Walking meditation is not just for stretching our legs. It is a technique just as powerful as sitting. Within the Buddhist world there are many styles of walking meditation: the formal kinhin of Zen, the kaihogyo of Mt. Hiei, the rlung-sgom of Tibet, etc.
Walk slowly but naturally. Try to register as much information as possible about the sensation in each foot as it moves. Break the movement into distinct components and note each one. Distinguish the lifting, swinging and down-tread. Experience each change in tactile sensation against the floor as you lift and touch down. Try to feel the many tiny jerks of muscles involved in the foot's seemingly smooth motion. Try to see that each component and sub-component of the foot's motion has its own distinct beginning, middle and end.
At first you may want to make explicit mental note of the components by saying to yourself something like "Begin lift, lifting, end lift, begin swing, swinging, end swing, begin coming down, coming down, begin touching ground, touching..." However, as you become more and more aware of subtle events, you will not have time to characterize each with words. In any event, keep an unbroken stream of awareness about the foot.
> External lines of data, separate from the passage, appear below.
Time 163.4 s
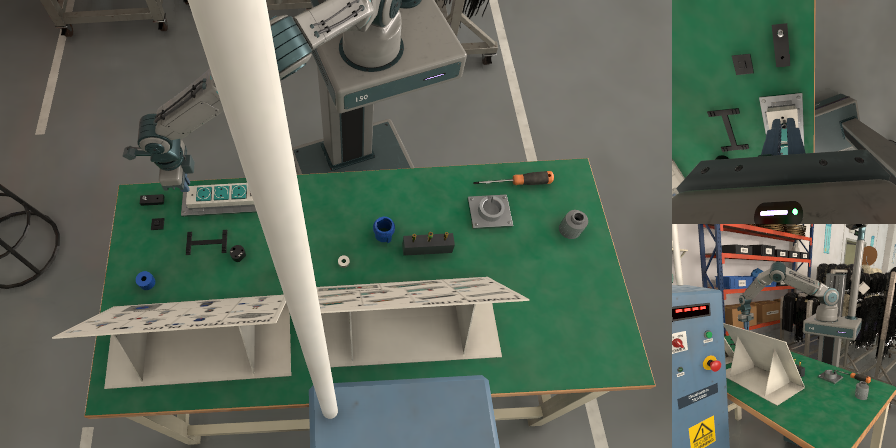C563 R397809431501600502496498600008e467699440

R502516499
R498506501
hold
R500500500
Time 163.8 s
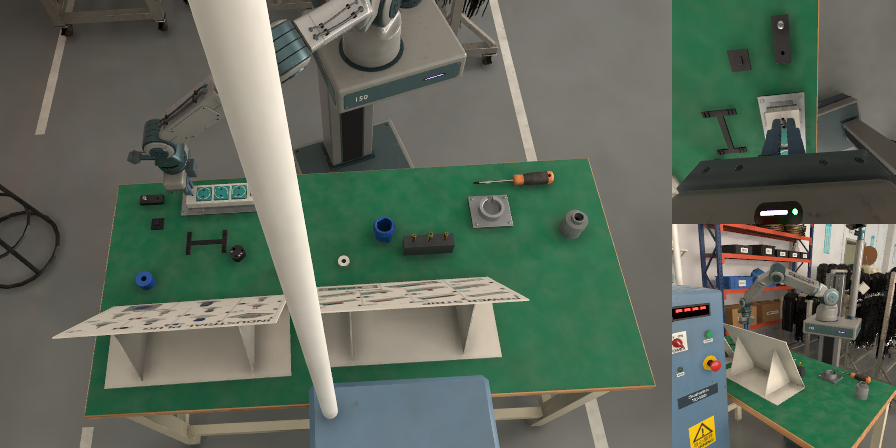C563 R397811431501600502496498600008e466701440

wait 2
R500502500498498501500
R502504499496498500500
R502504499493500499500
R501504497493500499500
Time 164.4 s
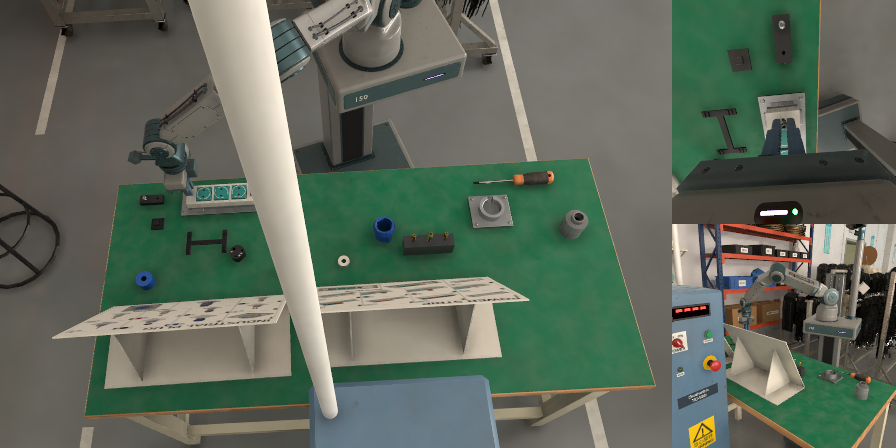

If your attention wanders, be aware of that fact and return to the foot. Remember, it is very important to keep the rest of the body relaxed while you do this.
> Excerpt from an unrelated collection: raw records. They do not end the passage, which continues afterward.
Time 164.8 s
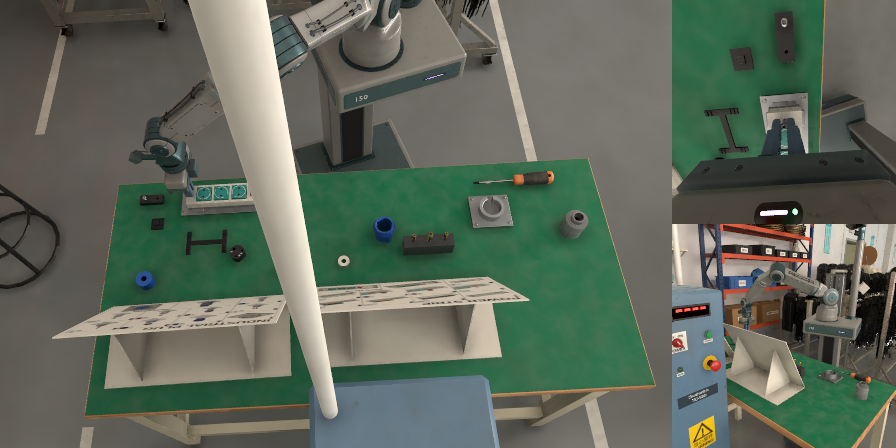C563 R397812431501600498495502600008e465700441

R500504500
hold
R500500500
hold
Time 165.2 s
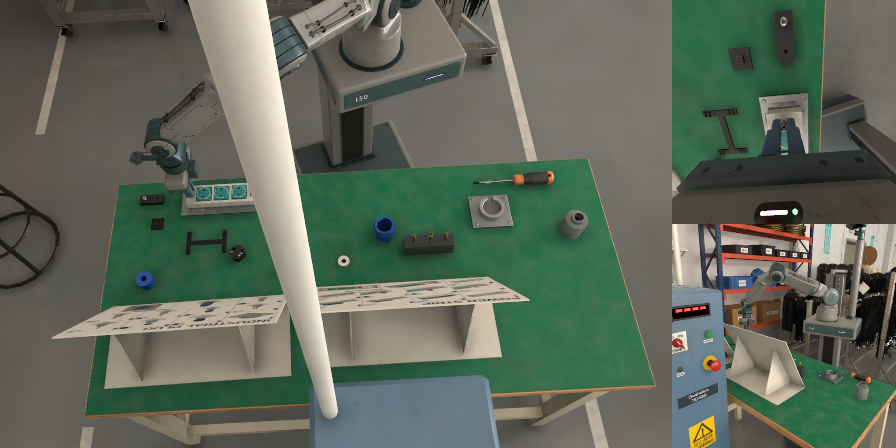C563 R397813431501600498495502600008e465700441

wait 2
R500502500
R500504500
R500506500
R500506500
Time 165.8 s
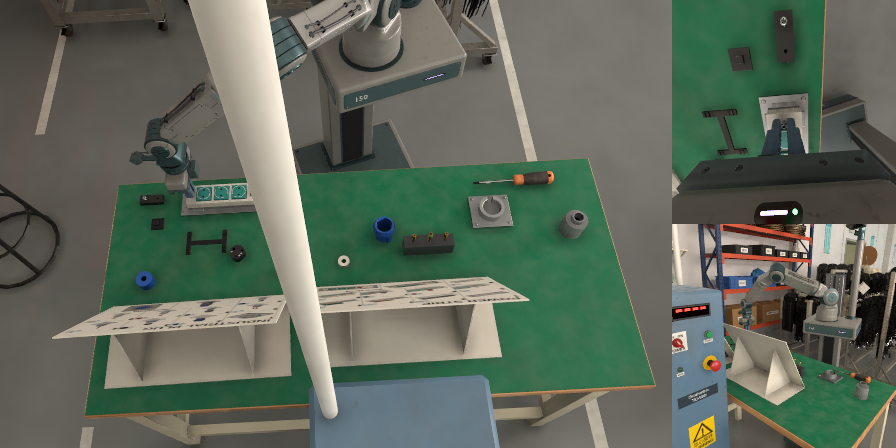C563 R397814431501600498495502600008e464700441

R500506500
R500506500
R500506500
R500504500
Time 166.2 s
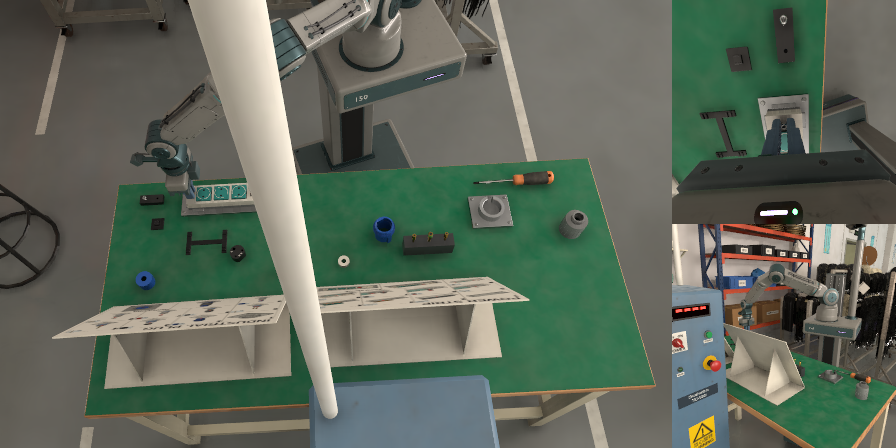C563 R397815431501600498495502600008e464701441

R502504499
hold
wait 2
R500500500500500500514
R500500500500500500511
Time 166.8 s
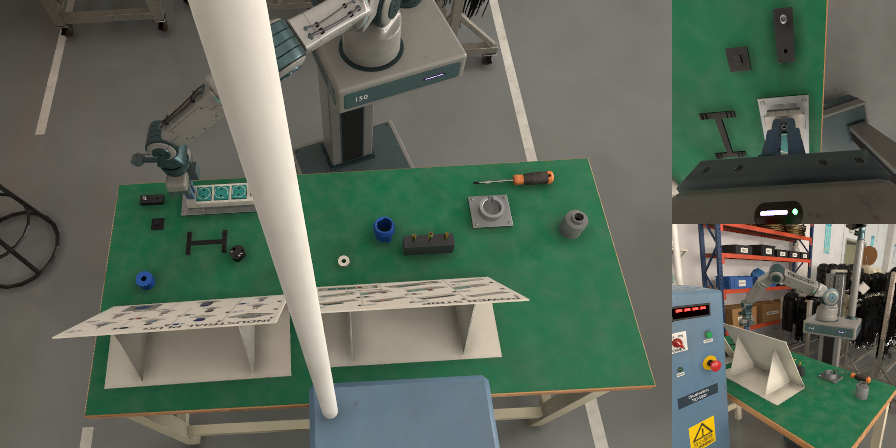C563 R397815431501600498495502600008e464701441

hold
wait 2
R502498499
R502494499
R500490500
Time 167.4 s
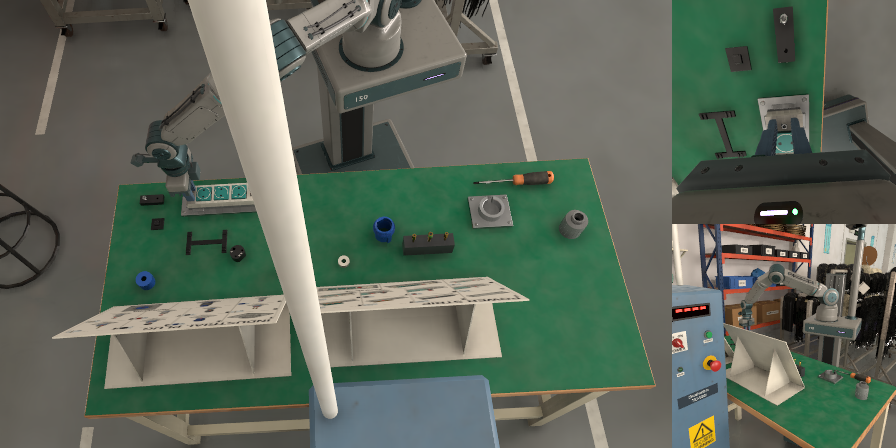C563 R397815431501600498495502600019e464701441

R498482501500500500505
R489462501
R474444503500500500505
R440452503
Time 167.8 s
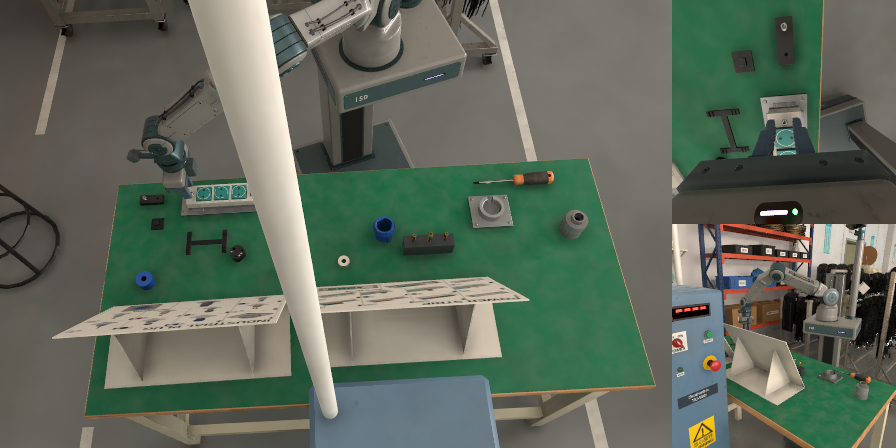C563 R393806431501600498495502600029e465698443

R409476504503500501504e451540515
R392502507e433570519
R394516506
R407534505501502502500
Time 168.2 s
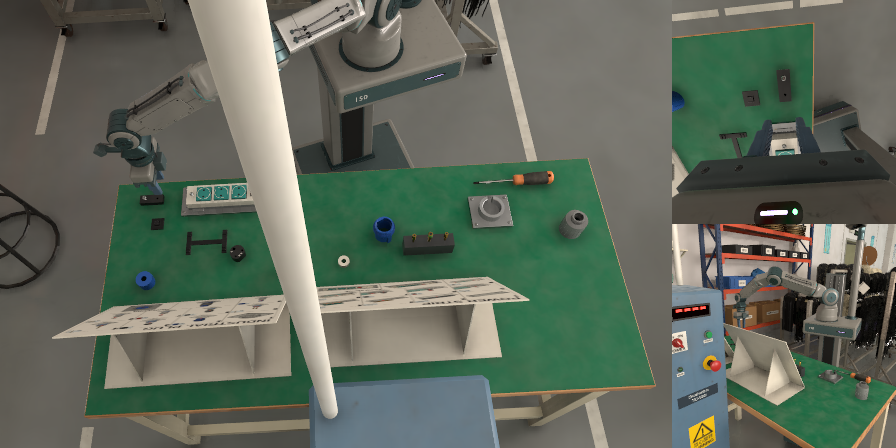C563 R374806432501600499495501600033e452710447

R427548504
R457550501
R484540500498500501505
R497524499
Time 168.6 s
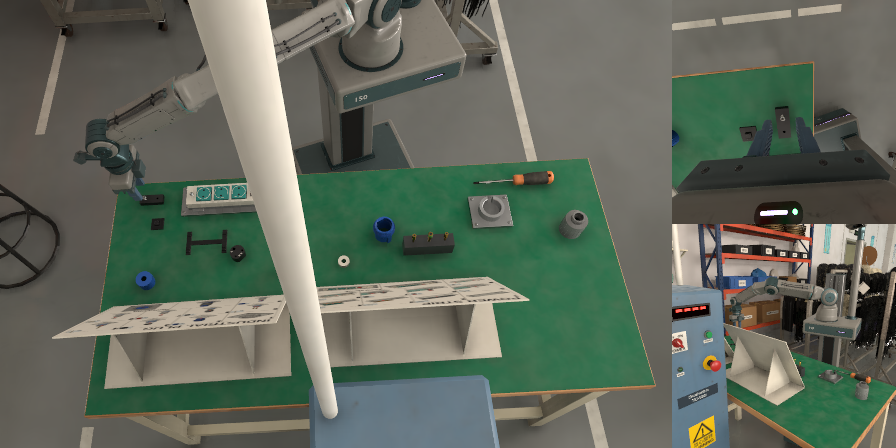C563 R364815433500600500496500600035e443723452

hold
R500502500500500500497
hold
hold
Our sense of solidity and separateness comes about because we habitually grasp and freeze each moment of sensation. The vipassana walking exercise is designed to so completely flood your consciousness with reality moments that there simply is no time left for grasping and freezing. As soon as a piece of data is registered, move on to the next piece of data without allowing the memory of the former piece of data to congeal.
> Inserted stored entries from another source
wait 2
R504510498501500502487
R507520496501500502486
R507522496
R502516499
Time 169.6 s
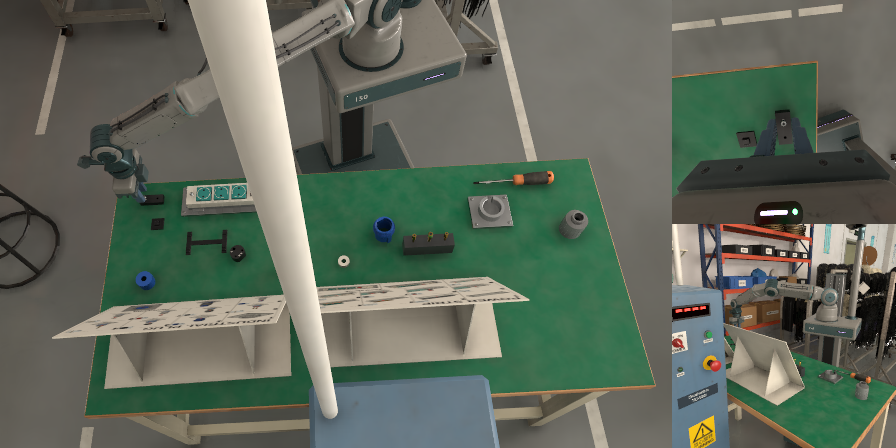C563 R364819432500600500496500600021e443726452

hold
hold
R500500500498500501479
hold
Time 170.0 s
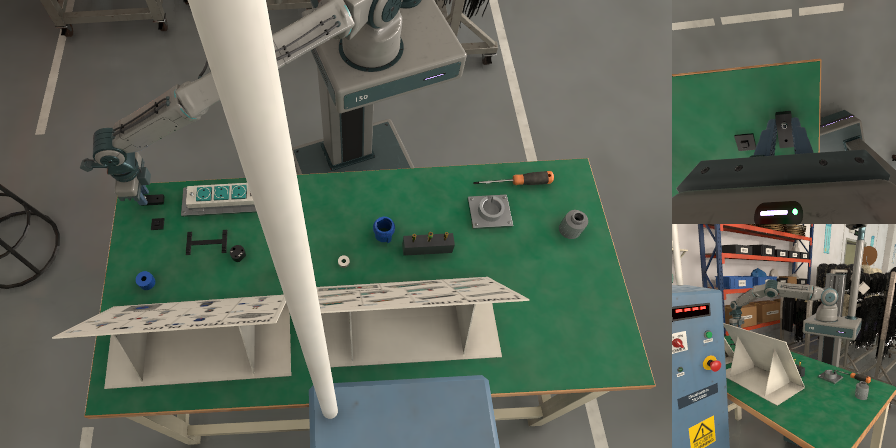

In other words, this exercise takes as its object the emotionally neutral and easily controlled event of walking and teaches us to stay in the absolute present with it, leaving no time to fantasize, no time to create separating distance, no time to freeze the foot-activity into an object, no time to create a separate self.
Here we are learning to escape into reality. Whatever insights you gain from this simple exercise can then be applied to escaping into the complex and demanding reality of daily life.